May 12, 2021

Miami’s former mayor says Trump is “hypocritical” with Cubans and Venezuelans



The national political co-president of the campaign of Democrat Michael Bloomberg, Cuban Manny Diaz, said that US President Donald Trump is “hypocritical” with Cubans and Venezuelans because he speaks ill of the “dictatorships” of both nations but deportes them and take away health insurance.

The former mayor of Miami (2001-2009) spoke with Efe this Saturday after inaugurating the Miami headquarters of Bloomberg in Little Havana, the first to install one of the candidates to compete for the presidency in the most important city of Florida, a state almost always decisive in the final election results.

Born in Havana 65 years ago and “raised” in that neighborhood of Miami, the heart of Cuban exile in the US, Diaz said it is “okay” to speak against the Cuban and Venezuelan dictatorships but also improve the immigration and health situation of these citizens and not repatriate them to those countries where they are in danger.

“That is important (rejecting dictatorships), but at the same time you cannot be hypocritical. If you really care about that group of people, those residents, you have to help them here in the United States,” he said.

He denounced that there are some “20,000 Cubans on deportation list to send them to Castro, to Cuba” and that the Trump Government has not approved a Temporary Protected Status (TPS) for Venezuelans, who also face repatriation.

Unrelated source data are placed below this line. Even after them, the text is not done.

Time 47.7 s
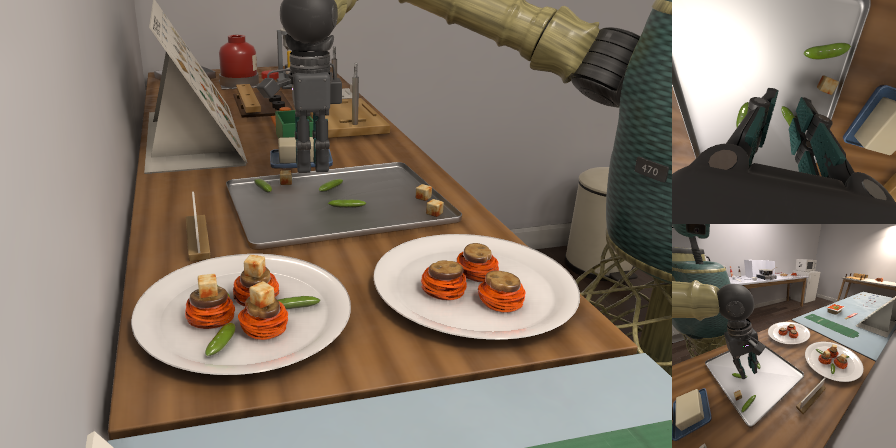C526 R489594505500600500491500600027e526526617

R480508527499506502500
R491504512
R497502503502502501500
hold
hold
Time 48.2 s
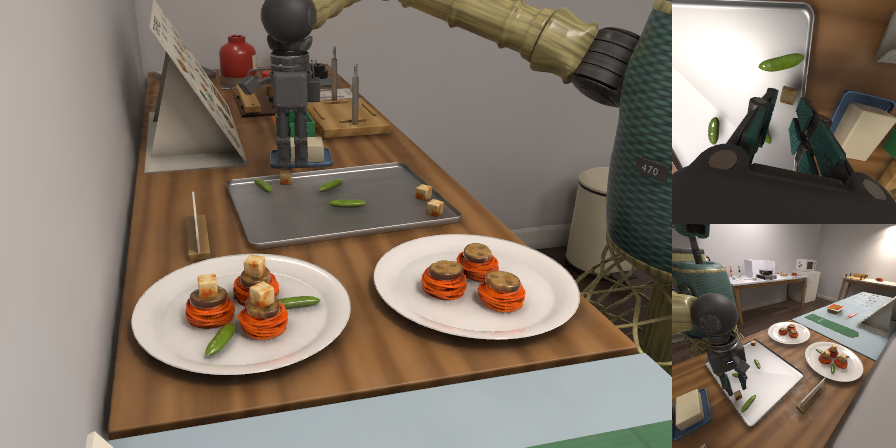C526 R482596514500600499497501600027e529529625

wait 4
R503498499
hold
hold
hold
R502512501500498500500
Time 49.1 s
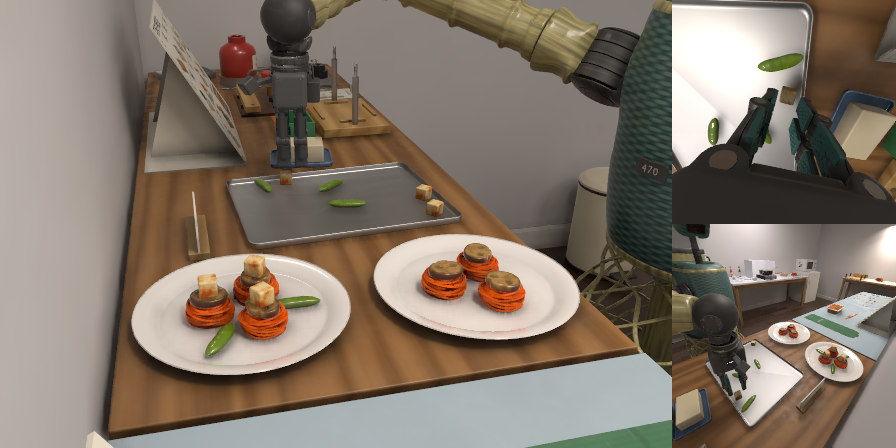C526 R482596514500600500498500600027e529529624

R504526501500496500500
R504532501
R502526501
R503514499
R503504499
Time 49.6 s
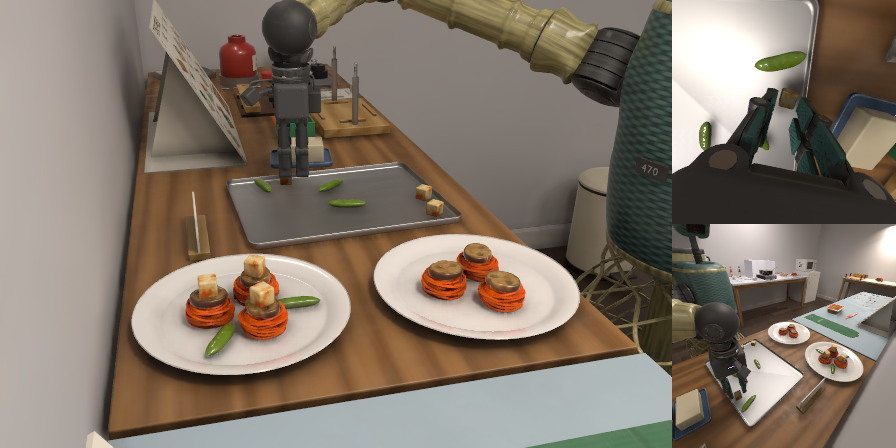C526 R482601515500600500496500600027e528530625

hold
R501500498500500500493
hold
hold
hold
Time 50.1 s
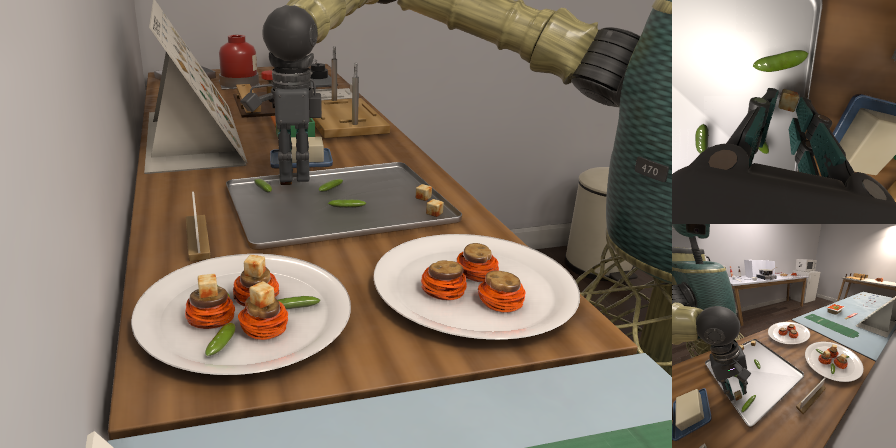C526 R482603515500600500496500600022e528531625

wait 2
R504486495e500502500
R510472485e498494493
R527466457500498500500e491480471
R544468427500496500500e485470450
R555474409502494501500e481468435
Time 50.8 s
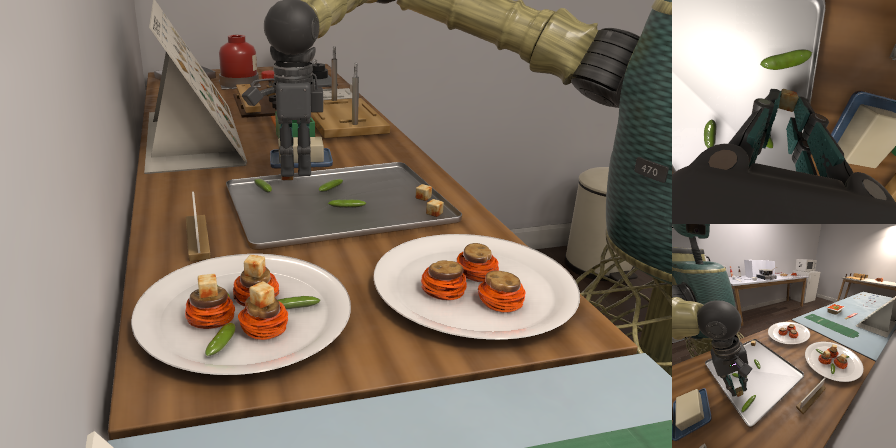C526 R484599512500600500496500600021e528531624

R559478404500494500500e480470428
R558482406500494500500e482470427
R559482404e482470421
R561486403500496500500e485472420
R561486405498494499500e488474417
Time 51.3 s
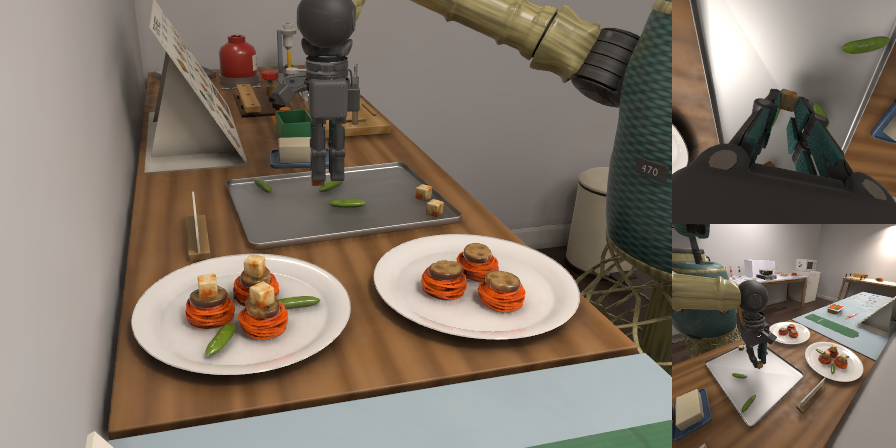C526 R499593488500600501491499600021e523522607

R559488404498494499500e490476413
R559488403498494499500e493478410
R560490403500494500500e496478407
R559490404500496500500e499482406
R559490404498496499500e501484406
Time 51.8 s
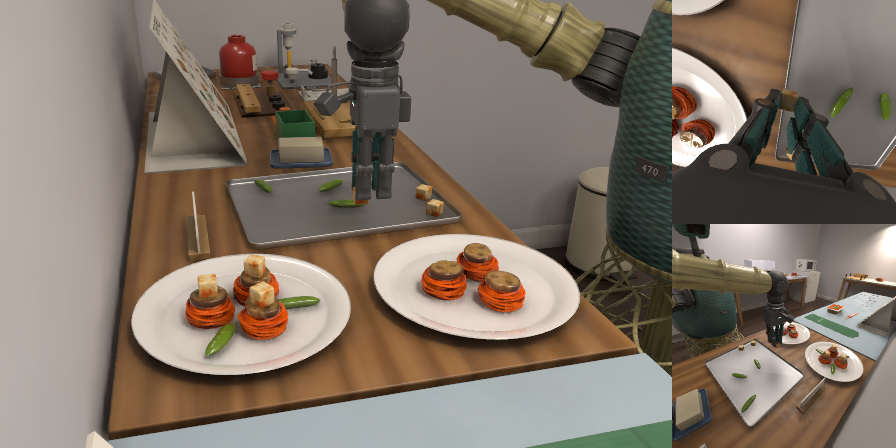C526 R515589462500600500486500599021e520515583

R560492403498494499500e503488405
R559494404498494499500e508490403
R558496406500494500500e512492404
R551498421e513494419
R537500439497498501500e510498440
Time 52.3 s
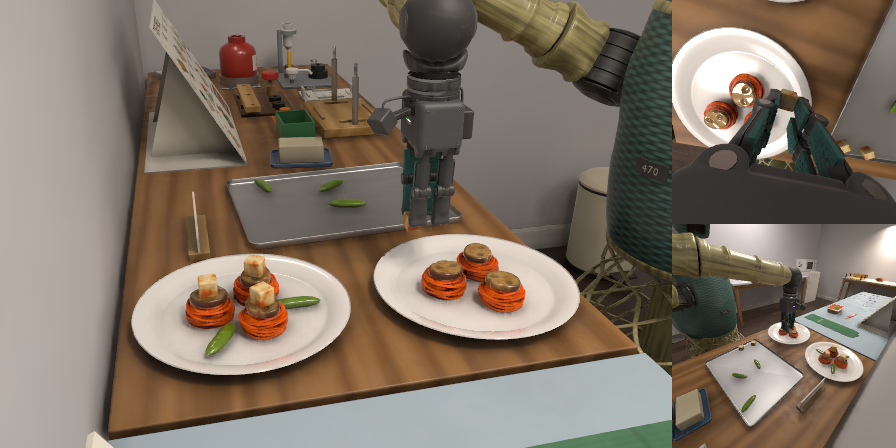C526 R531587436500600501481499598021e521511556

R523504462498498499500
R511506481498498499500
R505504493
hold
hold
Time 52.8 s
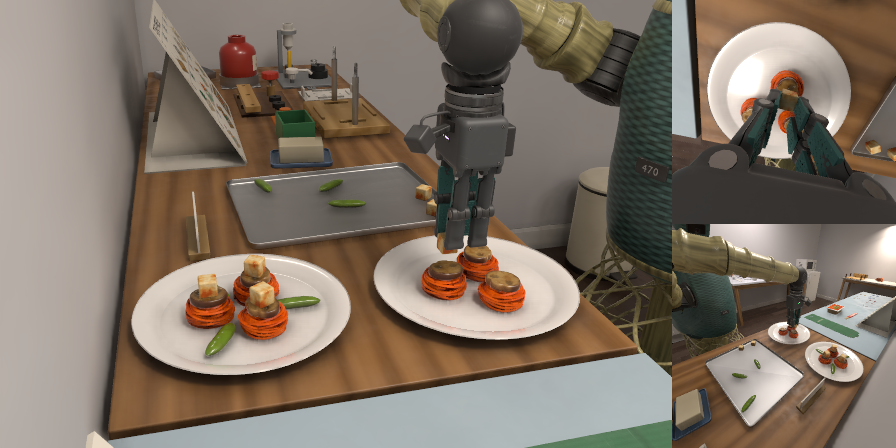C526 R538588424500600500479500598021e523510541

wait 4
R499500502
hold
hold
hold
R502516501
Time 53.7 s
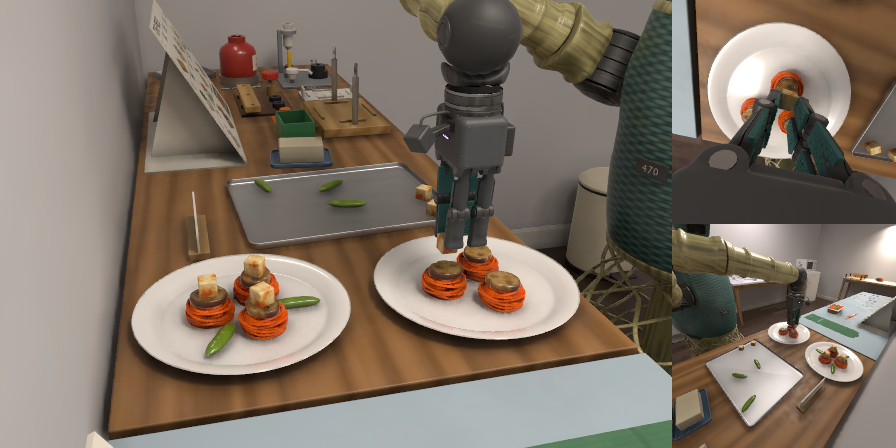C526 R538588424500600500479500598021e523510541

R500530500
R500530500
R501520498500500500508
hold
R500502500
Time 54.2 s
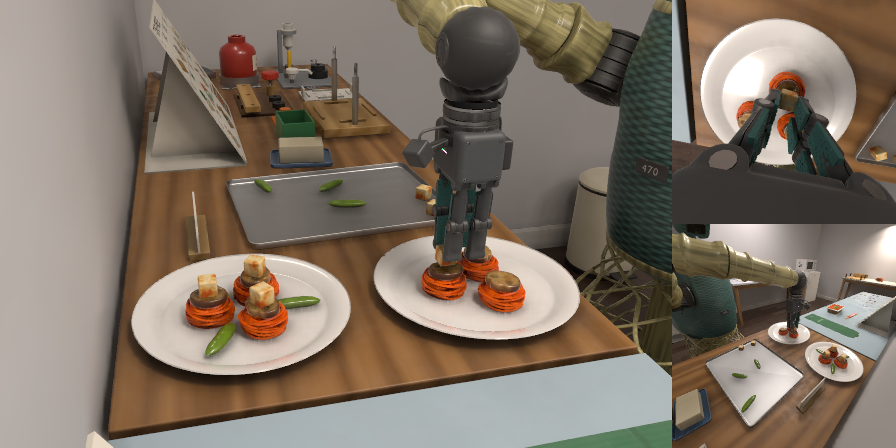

He also regretted that Trump, in his attempt to end Obamacare, as the Obama government’s public health insurance is known, has affected thousands of beneficiaries in South Florida, many of them Cuban and Venezuelan.

“Here is an area of ​​Miami where there are more Obamacare participants than anywhere else in the United States,” he said.

On the other hand, the Democrat said that “without a doubt” the Democratic Party can win next November the vote of the Cubans in Miami, despite the support of this community for the hard-handed policy towards Trump Island and the rejection they generated the approaches promoted by Barack Obama, president in the period 2009-2017.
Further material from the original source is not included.